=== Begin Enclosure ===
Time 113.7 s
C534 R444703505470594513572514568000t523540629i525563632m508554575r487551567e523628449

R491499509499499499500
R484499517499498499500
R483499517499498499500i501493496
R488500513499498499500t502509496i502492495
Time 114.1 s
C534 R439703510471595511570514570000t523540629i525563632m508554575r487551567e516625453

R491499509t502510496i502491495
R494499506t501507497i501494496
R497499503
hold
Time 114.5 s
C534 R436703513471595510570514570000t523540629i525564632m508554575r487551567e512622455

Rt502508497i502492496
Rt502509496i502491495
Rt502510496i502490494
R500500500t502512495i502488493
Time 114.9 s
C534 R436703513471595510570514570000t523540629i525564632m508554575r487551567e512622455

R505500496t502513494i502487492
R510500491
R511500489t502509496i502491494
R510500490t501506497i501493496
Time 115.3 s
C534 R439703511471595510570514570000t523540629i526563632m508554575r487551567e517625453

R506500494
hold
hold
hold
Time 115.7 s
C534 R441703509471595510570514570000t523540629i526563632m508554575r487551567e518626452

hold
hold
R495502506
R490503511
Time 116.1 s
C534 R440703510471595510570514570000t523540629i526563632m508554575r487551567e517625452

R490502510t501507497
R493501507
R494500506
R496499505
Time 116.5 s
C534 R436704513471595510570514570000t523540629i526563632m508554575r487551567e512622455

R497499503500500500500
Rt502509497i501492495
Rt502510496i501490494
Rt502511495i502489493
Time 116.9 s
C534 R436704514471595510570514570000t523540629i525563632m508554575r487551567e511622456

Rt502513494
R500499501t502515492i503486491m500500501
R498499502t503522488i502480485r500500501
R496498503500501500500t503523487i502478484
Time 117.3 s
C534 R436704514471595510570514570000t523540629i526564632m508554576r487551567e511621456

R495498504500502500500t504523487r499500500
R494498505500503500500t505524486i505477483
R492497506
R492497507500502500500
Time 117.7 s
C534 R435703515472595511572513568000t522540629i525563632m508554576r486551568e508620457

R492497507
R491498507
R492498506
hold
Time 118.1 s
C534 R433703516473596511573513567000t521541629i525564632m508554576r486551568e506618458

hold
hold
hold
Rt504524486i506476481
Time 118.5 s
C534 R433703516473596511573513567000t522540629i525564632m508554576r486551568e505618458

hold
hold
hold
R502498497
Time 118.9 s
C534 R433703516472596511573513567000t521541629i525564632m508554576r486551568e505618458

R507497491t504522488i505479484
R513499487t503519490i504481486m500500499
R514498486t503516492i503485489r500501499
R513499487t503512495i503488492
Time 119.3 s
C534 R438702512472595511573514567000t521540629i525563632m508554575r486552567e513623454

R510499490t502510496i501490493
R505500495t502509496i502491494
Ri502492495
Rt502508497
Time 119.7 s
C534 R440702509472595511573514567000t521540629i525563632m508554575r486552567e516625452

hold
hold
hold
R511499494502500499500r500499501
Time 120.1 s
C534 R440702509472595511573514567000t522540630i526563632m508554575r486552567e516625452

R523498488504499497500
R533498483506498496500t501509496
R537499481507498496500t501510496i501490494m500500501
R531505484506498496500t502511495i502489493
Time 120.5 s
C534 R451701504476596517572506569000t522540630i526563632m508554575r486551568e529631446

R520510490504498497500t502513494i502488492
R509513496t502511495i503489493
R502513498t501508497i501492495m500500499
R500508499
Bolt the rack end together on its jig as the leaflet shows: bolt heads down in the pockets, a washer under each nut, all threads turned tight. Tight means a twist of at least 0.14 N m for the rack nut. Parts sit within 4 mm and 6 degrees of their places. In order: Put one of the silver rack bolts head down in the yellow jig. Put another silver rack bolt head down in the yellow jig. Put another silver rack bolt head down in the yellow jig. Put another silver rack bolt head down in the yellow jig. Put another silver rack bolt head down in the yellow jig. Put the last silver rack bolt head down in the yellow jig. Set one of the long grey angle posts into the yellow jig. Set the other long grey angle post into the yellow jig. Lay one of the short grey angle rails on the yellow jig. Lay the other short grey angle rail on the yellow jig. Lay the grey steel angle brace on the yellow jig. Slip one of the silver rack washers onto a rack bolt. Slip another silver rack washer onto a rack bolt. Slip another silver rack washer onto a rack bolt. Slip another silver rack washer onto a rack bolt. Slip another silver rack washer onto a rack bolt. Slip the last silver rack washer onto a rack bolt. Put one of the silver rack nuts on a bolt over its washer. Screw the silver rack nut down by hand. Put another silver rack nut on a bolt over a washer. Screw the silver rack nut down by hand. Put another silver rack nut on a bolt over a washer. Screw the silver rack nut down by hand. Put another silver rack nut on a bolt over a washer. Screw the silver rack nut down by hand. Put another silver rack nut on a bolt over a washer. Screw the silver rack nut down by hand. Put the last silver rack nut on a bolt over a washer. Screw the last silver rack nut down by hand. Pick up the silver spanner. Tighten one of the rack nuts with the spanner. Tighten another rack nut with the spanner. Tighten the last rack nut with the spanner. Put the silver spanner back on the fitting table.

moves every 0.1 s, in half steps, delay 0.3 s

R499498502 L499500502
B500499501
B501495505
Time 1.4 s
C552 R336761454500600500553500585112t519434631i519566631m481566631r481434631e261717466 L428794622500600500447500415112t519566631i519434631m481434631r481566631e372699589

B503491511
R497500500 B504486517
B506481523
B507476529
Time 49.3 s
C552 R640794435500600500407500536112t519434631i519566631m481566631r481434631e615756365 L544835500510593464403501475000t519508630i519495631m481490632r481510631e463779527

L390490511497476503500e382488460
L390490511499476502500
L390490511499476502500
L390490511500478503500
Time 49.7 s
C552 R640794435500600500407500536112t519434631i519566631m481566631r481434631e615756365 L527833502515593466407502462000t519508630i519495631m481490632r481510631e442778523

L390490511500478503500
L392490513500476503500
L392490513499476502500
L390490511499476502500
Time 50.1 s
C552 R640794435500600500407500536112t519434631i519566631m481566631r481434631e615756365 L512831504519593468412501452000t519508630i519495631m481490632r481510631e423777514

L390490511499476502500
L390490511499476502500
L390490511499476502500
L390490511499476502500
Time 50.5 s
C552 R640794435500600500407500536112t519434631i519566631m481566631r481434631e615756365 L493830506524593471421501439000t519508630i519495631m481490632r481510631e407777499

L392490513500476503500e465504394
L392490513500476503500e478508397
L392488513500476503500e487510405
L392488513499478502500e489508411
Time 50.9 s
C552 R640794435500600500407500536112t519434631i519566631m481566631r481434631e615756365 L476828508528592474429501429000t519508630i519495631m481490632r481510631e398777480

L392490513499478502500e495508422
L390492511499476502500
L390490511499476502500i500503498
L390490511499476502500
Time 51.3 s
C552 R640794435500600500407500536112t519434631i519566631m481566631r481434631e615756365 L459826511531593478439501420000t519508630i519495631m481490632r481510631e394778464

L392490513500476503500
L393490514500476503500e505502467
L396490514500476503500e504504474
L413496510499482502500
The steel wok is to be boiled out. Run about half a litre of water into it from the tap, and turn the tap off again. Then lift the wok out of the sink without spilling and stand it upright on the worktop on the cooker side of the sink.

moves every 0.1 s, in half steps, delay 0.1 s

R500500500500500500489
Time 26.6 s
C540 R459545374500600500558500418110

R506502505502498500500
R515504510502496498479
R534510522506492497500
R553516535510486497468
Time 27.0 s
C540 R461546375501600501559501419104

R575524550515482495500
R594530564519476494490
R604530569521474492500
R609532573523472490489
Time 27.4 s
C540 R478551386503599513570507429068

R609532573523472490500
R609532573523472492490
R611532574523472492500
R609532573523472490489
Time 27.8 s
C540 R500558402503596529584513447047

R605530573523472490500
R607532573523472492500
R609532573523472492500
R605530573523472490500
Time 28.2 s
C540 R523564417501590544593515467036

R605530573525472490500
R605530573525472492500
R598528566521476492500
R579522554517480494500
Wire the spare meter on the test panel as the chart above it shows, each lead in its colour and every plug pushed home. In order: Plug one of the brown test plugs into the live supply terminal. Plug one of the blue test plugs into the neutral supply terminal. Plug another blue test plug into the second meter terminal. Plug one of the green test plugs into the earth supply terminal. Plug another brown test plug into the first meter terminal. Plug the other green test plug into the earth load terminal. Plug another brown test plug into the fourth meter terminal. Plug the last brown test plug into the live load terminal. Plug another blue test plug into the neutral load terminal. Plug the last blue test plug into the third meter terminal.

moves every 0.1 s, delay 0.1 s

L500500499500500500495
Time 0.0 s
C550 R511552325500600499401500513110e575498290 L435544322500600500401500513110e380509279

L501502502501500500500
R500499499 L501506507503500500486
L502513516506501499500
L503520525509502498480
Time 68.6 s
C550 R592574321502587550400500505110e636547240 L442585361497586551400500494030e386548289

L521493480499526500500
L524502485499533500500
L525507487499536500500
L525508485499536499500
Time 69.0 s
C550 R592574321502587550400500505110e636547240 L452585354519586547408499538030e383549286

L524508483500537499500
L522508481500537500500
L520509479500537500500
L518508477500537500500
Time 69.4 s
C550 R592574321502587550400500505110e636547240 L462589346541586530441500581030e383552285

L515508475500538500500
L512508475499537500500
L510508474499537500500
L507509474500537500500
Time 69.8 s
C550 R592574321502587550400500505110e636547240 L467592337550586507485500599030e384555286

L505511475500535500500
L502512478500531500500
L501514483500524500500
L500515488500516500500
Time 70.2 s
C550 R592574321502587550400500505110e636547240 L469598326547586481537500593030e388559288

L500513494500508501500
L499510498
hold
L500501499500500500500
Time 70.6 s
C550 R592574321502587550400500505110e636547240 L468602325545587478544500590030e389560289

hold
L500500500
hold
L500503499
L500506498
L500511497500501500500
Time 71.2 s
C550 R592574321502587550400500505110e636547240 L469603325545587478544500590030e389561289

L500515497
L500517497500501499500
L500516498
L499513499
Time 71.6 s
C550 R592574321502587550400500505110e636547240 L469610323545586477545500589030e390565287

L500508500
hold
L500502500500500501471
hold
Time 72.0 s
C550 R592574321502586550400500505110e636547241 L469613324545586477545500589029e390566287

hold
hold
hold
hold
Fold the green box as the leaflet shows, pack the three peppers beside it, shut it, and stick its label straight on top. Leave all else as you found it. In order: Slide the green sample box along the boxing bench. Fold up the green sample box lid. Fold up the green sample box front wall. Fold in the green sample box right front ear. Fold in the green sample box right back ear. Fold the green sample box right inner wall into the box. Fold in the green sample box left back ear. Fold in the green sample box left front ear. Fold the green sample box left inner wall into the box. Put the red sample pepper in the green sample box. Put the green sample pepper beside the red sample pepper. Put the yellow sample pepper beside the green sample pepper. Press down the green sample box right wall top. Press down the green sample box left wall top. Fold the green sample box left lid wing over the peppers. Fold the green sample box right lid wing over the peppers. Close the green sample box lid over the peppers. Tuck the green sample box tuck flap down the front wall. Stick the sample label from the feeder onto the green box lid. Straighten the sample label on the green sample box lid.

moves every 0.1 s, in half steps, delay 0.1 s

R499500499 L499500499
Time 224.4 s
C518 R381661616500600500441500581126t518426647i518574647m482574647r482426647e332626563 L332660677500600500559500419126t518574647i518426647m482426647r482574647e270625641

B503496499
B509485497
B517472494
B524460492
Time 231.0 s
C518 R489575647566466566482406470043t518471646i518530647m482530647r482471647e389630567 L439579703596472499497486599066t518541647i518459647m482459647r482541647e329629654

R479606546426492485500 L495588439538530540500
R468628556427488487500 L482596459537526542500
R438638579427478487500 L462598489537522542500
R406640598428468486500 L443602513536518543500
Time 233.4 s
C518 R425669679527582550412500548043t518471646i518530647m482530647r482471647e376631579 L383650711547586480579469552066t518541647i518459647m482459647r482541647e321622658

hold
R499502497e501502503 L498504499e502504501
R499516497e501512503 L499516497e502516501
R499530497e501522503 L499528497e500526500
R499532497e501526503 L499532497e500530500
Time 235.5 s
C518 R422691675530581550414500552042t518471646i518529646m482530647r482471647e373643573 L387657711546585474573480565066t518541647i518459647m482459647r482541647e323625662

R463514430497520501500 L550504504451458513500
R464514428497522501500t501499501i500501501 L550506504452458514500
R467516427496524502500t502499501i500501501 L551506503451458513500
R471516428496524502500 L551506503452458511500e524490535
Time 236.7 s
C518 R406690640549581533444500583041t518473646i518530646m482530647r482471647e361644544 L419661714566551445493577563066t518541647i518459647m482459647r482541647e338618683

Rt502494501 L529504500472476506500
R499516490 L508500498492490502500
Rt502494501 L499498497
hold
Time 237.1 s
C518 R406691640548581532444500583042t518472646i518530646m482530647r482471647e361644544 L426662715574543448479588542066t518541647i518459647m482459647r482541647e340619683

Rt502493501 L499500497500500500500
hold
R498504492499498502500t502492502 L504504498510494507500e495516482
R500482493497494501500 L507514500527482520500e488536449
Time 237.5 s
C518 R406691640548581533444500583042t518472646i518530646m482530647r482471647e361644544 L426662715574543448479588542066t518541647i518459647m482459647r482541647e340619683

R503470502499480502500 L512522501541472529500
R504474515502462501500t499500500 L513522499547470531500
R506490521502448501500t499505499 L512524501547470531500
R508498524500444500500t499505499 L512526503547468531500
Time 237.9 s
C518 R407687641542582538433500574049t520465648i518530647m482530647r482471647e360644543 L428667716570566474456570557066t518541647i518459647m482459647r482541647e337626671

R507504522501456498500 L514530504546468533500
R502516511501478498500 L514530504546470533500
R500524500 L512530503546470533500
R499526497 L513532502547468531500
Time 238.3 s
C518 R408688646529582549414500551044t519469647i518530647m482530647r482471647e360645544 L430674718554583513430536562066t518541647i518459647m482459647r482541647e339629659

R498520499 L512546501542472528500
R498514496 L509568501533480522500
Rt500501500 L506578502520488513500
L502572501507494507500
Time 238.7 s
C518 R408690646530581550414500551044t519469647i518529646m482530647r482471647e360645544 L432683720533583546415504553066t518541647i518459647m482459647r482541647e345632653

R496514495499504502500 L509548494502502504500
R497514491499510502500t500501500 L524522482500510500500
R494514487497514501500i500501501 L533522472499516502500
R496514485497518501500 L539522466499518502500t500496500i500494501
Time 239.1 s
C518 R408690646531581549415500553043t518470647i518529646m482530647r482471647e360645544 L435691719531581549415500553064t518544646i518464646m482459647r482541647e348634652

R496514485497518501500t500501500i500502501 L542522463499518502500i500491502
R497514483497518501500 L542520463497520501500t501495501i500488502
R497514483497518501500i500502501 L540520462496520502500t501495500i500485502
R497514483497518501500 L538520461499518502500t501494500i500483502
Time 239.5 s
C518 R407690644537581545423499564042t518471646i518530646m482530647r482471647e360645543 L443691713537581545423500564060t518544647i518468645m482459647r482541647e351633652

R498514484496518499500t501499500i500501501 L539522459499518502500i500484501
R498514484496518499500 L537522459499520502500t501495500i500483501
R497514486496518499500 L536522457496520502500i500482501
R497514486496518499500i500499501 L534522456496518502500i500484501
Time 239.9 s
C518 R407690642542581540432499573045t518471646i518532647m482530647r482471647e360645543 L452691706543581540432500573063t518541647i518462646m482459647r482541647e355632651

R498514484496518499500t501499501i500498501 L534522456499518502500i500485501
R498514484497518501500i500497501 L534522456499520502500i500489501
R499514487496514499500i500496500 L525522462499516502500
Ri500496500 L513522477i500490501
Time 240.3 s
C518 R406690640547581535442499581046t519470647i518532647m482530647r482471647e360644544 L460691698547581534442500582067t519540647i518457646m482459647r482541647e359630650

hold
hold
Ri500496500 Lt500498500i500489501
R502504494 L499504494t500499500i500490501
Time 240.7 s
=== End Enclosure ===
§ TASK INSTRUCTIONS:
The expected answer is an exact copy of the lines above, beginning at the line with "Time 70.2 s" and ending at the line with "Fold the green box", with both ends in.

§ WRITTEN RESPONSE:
Time 70.2 s
C550 R592574321502587550400500505110e636547240 L469598326547586481537500593030e388559288

L500513494500508501500
L499510498
hold
L500501499500500500500
Time 70.6 s
C550 R592574321502587550400500505110e636547240 L468602325545587478544500590030e389560289

hold
L500500500
hold
L500503499
L500506498
L500511497500501500500
Time 71.2 s
C550 R592574321502587550400500505110e636547240 L469603325545587478544500590030e389561289

L500515497
L500517497500501499500
L500516498
L499513499
Time 71.6 s
C550 R592574321502587550400500505110e636547240 L469610323545586477545500589030e390565287

L500508500
hold
L500502500500500501471
hold
Time 72.0 s
C550 R592574321502586550400500505110e636547241 L469613324545586477545500589029e390566287

hold
hold
hold
hold
Fold the green box as the leaflet shows, pack the three peppers beside it, shut it, and stick its label straight on top. Leave all else as you found it. In order: Slide the green sample box along the boxing bench. Fold up the green sample box lid. Fold up the green sample box front wall. Fold in the green sample box right front ear. Fold in the green sample box right back ear. Fold the green sample box right inner wall into the box. Fold in the green sample box left back ear. Fold in the green sample box left front ear. Fold the green sample box left inner wall into the box. Put the red sample pepper in the green sample box. Put the green sample pepper beside the red sample pepper. Put the yellow sample pepper beside the green sample pepper. Press down the green sample box right wall top. Press down the green sample box left wall top. Fold the green sample box left lid wing over the peppers. Fold the green sample box right lid wing over the peppers. Close the green sample box lid over the peppers. Tuck the green sample box tuck flap down the front wall. Stick the sample label from the feeder onto the green box lid. Straighten the sample label on the green sample box lid.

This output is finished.